Get Cookin’ with the Third Generation Apple iPad Pro

We recently acquired the new iPad Pro 12.9 and it’s updated stylus. Right off the bat, I’ll say the new system is a massive upgrade, even from the relatively new 2018 iPad 9.7. The new premiere iPad is faster, slimmer, its battery lasts longer, obviously it  has more screen space, not to mention the improvements in the Apple pencil. These advances come with a hefty price tag, is it worth the cost?

Lisa was coming from the afore-mentioned iPad 9.7 and we decided that she would be best served by the smaller eleven inch model of the Pro. She wanted something that would fit in a bag and be with her throughout her day. We headed to our local Apple store to pick it up.

Once we got to the store we found the iPad table and immediately began questioning our predetermined choice. The the twelve point nine-inch screen on the bigger model draws your line of sight to it like a magnet when you see it in person. We found ourselves on the struggle bus to decision town, again.


In the end, we reasoned that the twelve point nine-inch model still weighed less than a pound and a half (1.3 lbs) and thanks to the smaller bezel, its physical dimensions were manageable. What really sealed the deal was splitting the screen and realizing that each of the two halves was the size of an iPad mini.

Two iPad mini sized windows make screen splitting truly useful.

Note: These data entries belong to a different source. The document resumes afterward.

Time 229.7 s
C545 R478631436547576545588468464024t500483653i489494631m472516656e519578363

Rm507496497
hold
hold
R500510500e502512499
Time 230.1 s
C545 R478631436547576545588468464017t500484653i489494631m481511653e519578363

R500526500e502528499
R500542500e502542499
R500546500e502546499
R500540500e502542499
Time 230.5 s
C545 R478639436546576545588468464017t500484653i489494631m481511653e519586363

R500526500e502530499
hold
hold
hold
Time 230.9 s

We’ve traveled all over the place with it and I can honestly say that you probably won’t notice the difference when it comes to holding it on your lap or carrying it. The only place there has been a slight issue was fitting it on an airplane’s seat table when the person in front was reclined, but even that was doable with minimal effort. Your eyes will be much happier and that outweighs any slight inconvenience you may encounter, in my opinion.

The performance of the third generation devices is spectacular. It’s hard to believe that something this thin and light can be so powerful. Apps open instantly, games run stutter free, even running two apps and streaming a video doesn’t slow it down. The iPad 9.7 suffered from lag when using the pencil to lasso objects in various artistic software, but there isn’t a hint of hesitation here.

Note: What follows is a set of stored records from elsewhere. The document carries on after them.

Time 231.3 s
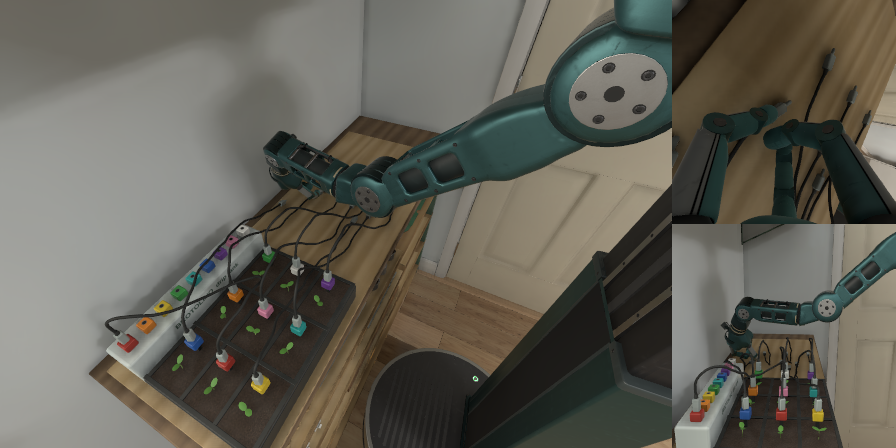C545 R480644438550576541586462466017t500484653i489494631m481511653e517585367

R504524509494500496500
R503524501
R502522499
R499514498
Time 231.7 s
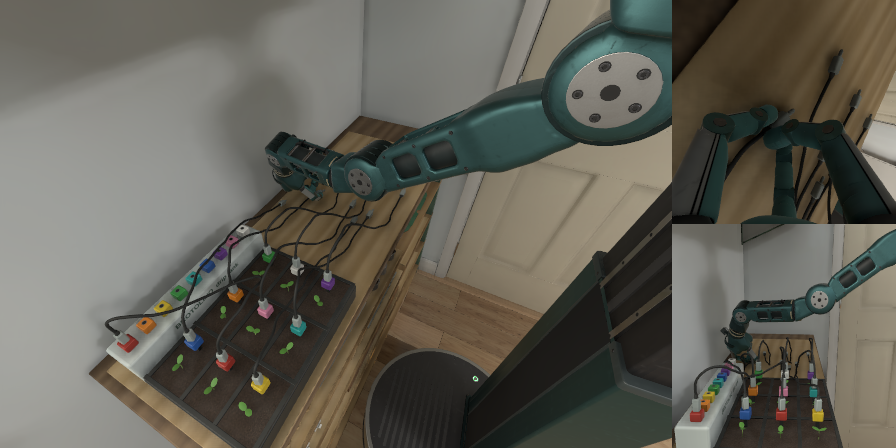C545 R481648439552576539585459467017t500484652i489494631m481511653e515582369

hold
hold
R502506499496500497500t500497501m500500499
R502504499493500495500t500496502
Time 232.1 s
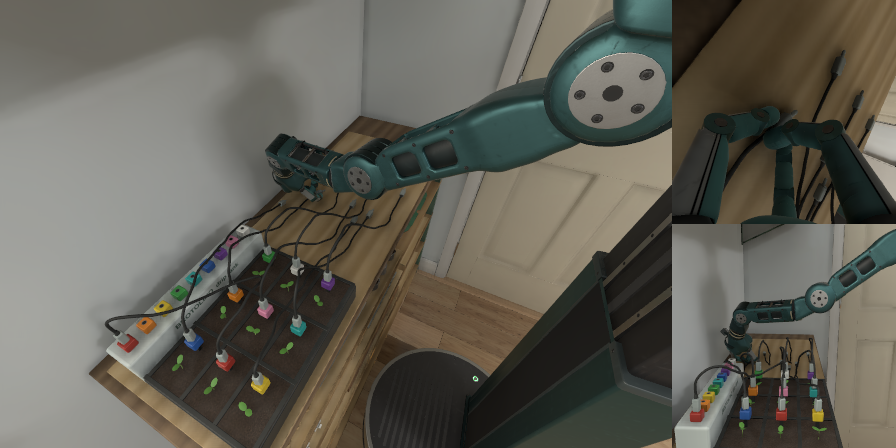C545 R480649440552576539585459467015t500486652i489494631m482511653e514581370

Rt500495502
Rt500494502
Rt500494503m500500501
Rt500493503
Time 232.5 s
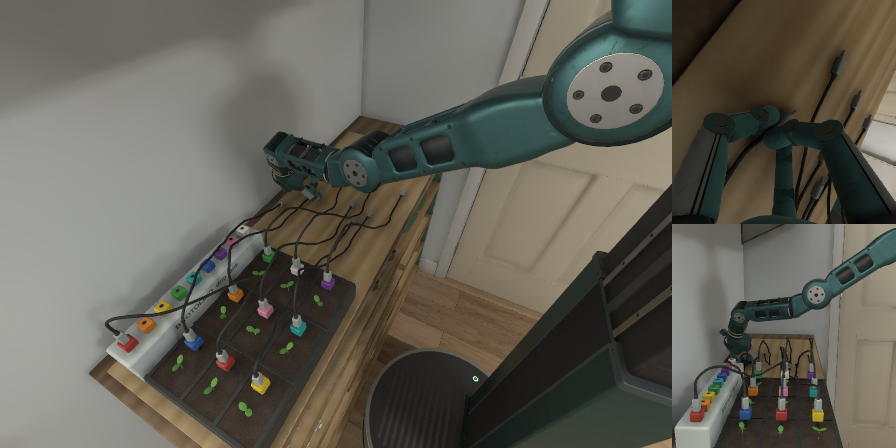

Speaking of the pencil, it’s been re-engineered as well. The most talked about benefit is the magnetic charging. I can’t overstate what a huge deal this is. Not only is it convenient, but the chances of a broken stylus are drastically reduced. For me, the shape and material changes are nearly as important. The second generation instrument feels better in your hand and the flat edge gives your thumb a natural place to rest. They haven’t gone so far as to add buttons, but the double tap feature is a good start. It lets you switch tools without having to click on a toolbar first and is a real time saver.


The Surface Pen is still my favorite digital stylus. Apple’s lack of native handwriting recognition is just embarrassing at this point. A few developers have taken it upon themselves to add the feature into their individual applications, but this is no substitute for the operating system level version found in Windows and certain Android devices.

Add the keyboard folio case and the iPad Pro becomes something you could replace your laptop with. Microsoft’s Office apps have nearly reached parity with their desktop counterparts and Adobe has announced it will publish the full version of Photoshop to the App Store in 2019. If your business software is iOS friendly, or if your company provides access to some type of VDI environment, you should be all set to ditch the boat anchor you’ve been lugging around all of these years.

To answer the question we started with, the upgrade from the standard to pro iPad is worth the cost if you use your device as a productivity tool. It’s power combined with the new accessories make it something you can easily work from. If you mostly shop on Amazon and watch Netflix, save the almost one-thousand dollars and stick with the original.